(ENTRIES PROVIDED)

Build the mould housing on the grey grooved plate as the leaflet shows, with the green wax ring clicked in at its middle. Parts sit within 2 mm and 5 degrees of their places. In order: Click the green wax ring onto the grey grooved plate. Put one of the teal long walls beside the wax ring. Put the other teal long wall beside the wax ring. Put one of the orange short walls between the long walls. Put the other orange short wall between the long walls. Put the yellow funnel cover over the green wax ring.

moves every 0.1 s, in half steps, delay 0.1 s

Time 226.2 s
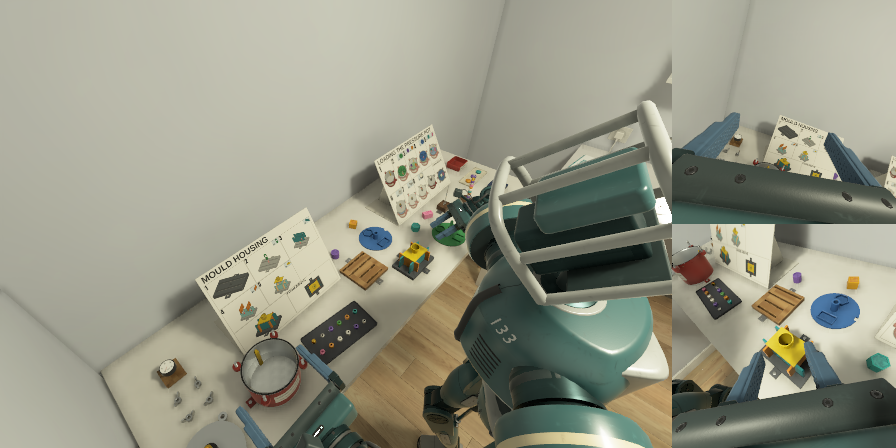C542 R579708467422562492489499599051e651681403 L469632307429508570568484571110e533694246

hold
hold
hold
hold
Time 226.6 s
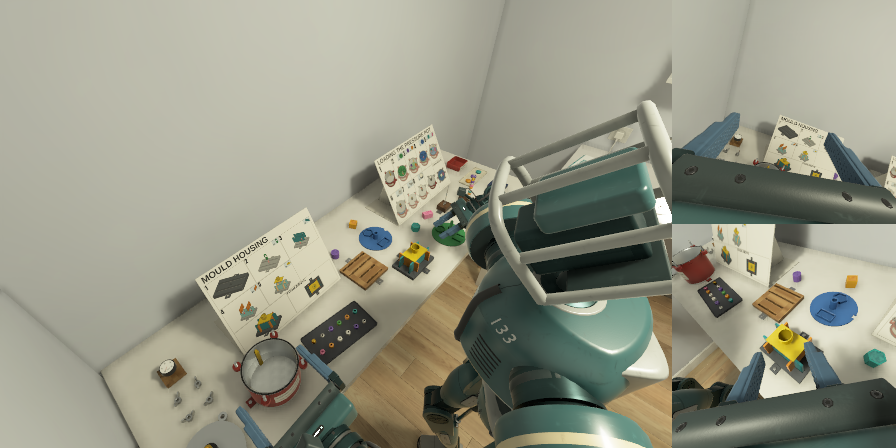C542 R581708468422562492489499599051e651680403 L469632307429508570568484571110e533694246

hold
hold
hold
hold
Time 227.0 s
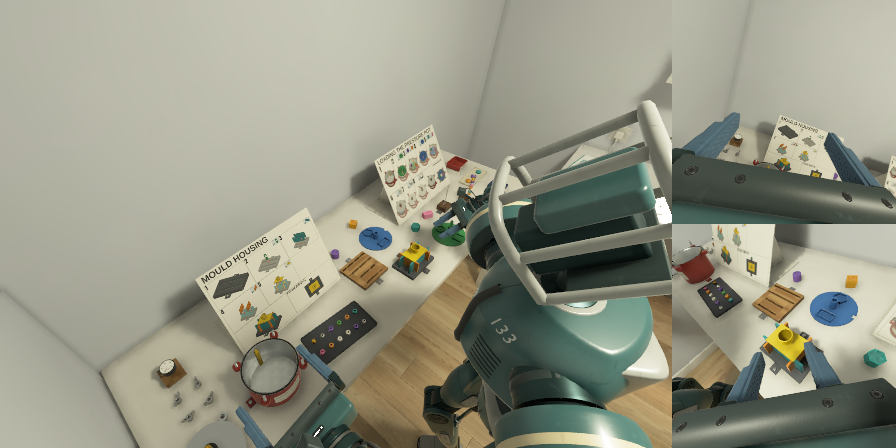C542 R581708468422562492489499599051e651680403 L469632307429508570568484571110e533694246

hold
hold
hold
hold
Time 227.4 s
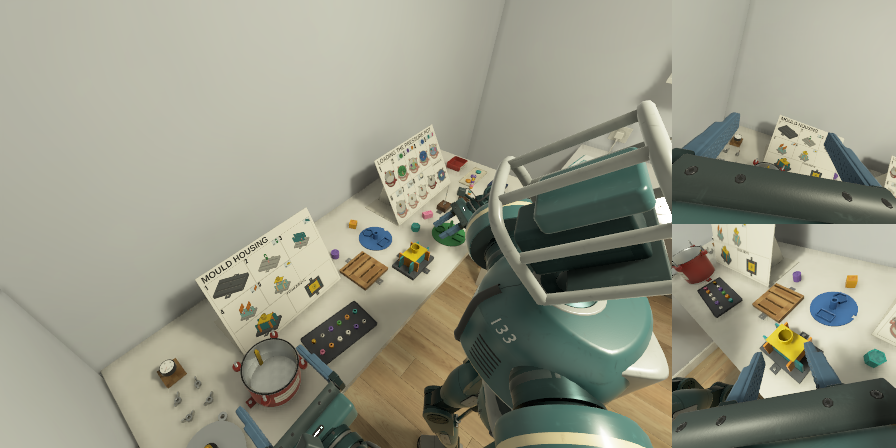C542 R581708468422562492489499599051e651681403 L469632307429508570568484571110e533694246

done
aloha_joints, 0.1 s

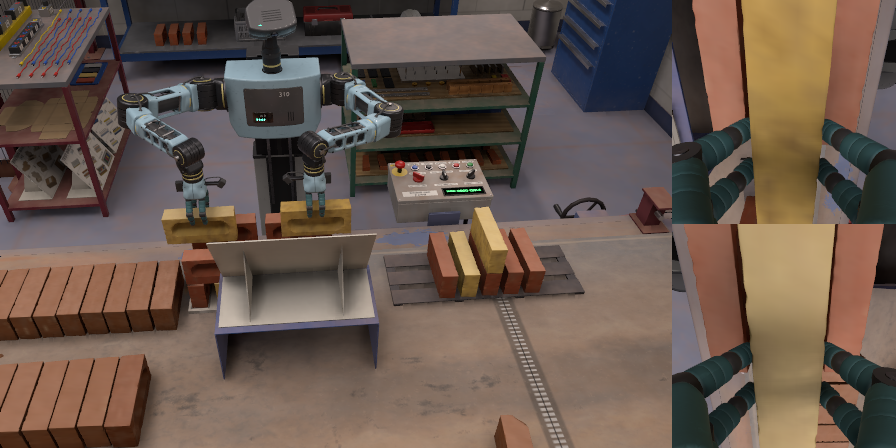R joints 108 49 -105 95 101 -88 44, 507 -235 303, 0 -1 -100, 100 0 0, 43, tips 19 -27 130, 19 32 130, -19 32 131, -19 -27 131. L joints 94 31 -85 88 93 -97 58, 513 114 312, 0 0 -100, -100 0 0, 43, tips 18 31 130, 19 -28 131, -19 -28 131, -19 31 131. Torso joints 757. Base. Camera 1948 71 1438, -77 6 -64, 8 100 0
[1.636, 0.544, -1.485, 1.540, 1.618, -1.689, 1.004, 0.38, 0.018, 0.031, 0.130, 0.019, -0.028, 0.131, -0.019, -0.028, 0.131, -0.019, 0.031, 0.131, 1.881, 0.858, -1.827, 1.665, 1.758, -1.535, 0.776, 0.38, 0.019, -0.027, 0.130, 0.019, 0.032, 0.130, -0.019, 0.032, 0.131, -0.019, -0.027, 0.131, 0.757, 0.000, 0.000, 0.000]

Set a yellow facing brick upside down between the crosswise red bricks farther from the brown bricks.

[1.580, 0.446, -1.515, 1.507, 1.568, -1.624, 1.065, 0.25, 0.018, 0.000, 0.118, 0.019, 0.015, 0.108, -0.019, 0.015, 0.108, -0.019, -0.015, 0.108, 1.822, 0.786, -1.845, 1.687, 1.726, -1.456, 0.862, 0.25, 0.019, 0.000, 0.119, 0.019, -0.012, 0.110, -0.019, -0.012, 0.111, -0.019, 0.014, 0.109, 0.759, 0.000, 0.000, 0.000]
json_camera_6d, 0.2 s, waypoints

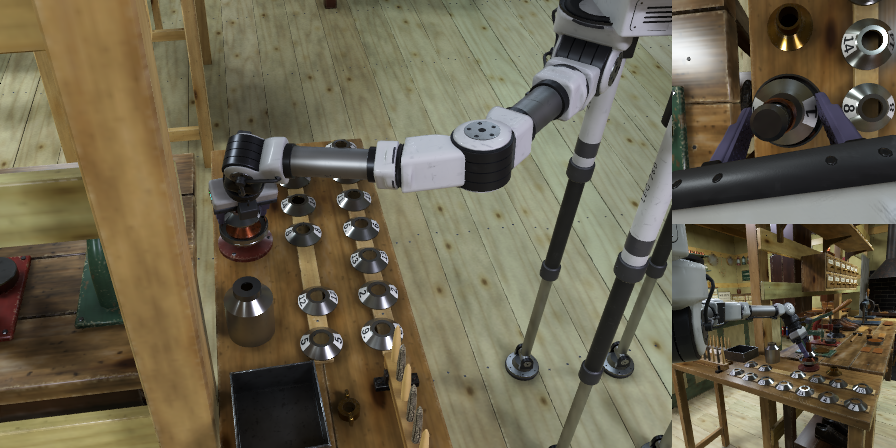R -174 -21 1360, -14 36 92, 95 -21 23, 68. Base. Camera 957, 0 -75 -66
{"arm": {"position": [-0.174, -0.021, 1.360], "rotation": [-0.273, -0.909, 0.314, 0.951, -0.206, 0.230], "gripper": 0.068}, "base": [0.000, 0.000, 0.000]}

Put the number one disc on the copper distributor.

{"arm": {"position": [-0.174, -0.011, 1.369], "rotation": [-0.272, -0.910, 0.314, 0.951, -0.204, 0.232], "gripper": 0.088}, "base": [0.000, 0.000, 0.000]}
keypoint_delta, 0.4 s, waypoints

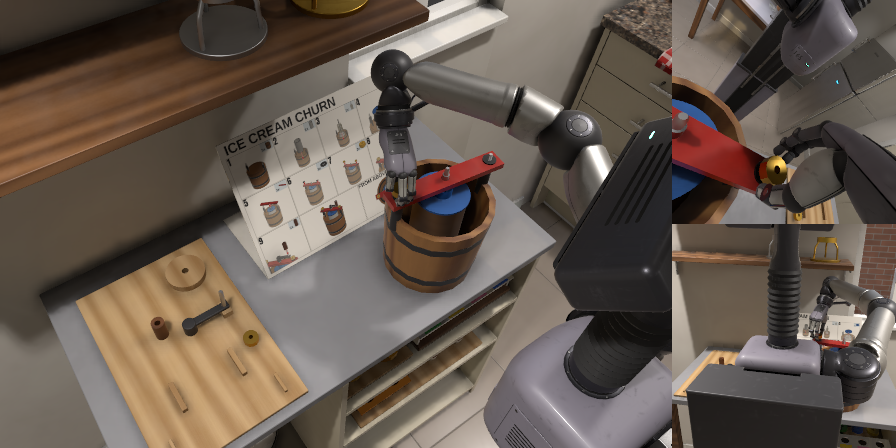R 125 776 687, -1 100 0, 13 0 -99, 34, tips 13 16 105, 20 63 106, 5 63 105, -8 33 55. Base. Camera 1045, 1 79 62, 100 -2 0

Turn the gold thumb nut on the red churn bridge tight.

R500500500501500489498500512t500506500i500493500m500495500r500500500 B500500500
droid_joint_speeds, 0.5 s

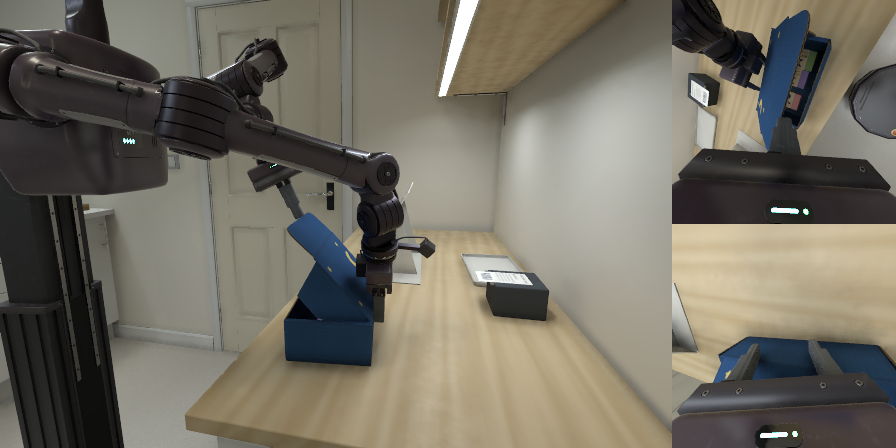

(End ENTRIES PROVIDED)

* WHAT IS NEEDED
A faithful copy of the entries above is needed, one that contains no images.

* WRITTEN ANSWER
Build the mould housing on the grey grooved plate as the leaflet shows, with the green wax ring clicked in at its middle. Parts sit within 2 mm and 5 degrees of their places. In order: Click the green wax ring onto the grey grooved plate. Put one of the teal long walls beside the wax ring. Put the other teal long wall beside the wax ring. Put one of the orange short walls between the long walls. Put the other orange short wall between the long walls. Put the yellow funnel cover over the green wax ring.

moves every 0.1 s, in half steps, delay 0.1 s

Time 226.2 s
C542 R579708467422562492489499599051e651681403 L469632307429508570568484571110e533694246

hold
hold
hold
hold
Time 226.6 s
C542 R581708468422562492489499599051e651680403 L469632307429508570568484571110e533694246

hold
hold
hold
hold
Time 227.0 s
C542 R581708468422562492489499599051e651680403 L469632307429508570568484571110e533694246

hold
hold
hold
hold
Time 227.4 s
C542 R581708468422562492489499599051e651681403 L469632307429508570568484571110e533694246

done
aloha_joints, 0.1 s

R joints 108 49 -105 95 101 -88 44, 507 -235 303, 0 -1 -100, 100 0 0, 43, tips 19 -27 130, 19 32 130, -19 32 131, -19 -27 131. L joints 94 31 -85 88 93 -97 58, 513 114 312, 0 0 -100, -100 0 0, 43, tips 18 31 130, 19 -28 131, -19 -28 131, -19 31 131. Torso joints 757. Base. Camera 1948 71 1438, -77 6 -64, 8 100 0
[1.636, 0.544, -1.485, 1.540, 1.618, -1.689, 1.004, 0.38, 0.018, 0.031, 0.130, 0.019, -0.028, 0.131, -0.019, -0.028, 0.131, -0.019, 0.031, 0.131, 1.881, 0.858, -1.827, 1.665, 1.758, -1.535, 0.776, 0.38, 0.019, -0.027, 0.130, 0.019, 0.032, 0.130, -0.019, 0.032, 0.131, -0.019, -0.027, 0.131, 0.757, 0.000, 0.000, 0.000]

Set a yellow facing brick upside down between the crosswise red bricks farther from the brown bricks.

[1.580, 0.446, -1.515, 1.507, 1.568, -1.624, 1.065, 0.25, 0.018, 0.000, 0.118, 0.019, 0.015, 0.108, -0.019, 0.015, 0.108, -0.019, -0.015, 0.108, 1.822, 0.786, -1.845, 1.687, 1.726, -1.456, 0.862, 0.25, 0.019, 0.000, 0.119, 0.019, -0.012, 0.110, -0.019, -0.012, 0.111, -0.019, 0.014, 0.109, 0.759, 0.000, 0.000, 0.000]
json_camera_6d, 0.2 s, waypoints

R -174 -21 1360, -14 36 92, 95 -21 23, 68. Base. Camera 957, 0 -75 -66
{"arm": {"position": [-0.174, -0.021, 1.360], "rotation": [-0.273, -0.909, 0.314, 0.951, -0.206, 0.230], "gripper": 0.068}, "base": [0.000, 0.000, 0.000]}

Put the number one disc on the copper distributor.

{"arm": {"position": [-0.174, -0.011, 1.369], "rotation": [-0.272, -0.910, 0.314, 0.951, -0.204, 0.232], "gripper": 0.088}, "base": [0.000, 0.000, 0.000]}
keypoint_delta, 0.4 s, waypoints

R 125 776 687, -1 100 0, 13 0 -99, 34, tips 13 16 105, 20 63 106, 5 63 105, -8 33 55. Base. Camera 1045, 1 79 62, 100 -2 0

Turn the gold thumb nut on the red churn bridge tight.

R500500500501500489498500512t500506500i500493500m500495500r500500500 B500500500
droid_joint_speeds, 0.5 s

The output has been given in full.